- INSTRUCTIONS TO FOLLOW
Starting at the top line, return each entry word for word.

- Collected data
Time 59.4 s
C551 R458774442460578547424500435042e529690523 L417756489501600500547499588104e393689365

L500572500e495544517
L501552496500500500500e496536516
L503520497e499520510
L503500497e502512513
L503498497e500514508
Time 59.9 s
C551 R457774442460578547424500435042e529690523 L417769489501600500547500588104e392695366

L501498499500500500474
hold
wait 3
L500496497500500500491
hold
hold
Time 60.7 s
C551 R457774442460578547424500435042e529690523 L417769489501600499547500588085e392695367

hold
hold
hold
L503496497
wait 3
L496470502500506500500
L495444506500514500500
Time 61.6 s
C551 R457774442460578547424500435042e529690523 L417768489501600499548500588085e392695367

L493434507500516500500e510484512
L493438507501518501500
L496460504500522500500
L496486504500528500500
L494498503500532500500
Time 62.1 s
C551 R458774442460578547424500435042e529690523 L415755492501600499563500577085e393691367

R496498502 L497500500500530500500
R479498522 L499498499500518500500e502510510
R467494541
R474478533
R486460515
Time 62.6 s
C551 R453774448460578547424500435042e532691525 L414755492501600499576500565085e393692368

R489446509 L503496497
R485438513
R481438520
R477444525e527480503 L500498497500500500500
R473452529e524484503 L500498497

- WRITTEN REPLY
Time 59.4 s
C551 R458774442460578547424500435042e529690523 L417756489501600500547499588104e393689365

L500572500e495544517
L501552496500500500500e496536516
L503520497e499520510
L503500497e502512513
L503498497e500514508
Time 59.9 s
C551 R457774442460578547424500435042e529690523 L417769489501600500547500588104e392695366

L501498499500500500474
hold
wait 3
L500496497500500500491
hold
hold
Time 60.7 s
C551 R457774442460578547424500435042e529690523 L417769489501600499547500588085e392695367

hold
hold
hold
L503496497
wait 3
L496470502500506500500
L495444506500514500500
Time 61.6 s
C551 R457774442460578547424500435042e529690523 L417768489501600499548500588085e392695367

L493434507500516500500e510484512
L493438507501518501500
L496460504500522500500
L496486504500528500500
L494498503500532500500
Time 62.1 s
C551 R458774442460578547424500435042e529690523 L415755492501600499563500577085e393691367

R496498502 L497500500500530500500
R479498522 L499498499500518500500e502510510
R467494541
R474478533
R486460515
Time 62.6 s
C551 R453774448460578547424500435042e532691525 L414755492501600499576500565085e393692368

R489446509 L503496497
R485438513
R481438520
R477444525e527480503 L500498497500500500500
R473452529e524484503 L500498497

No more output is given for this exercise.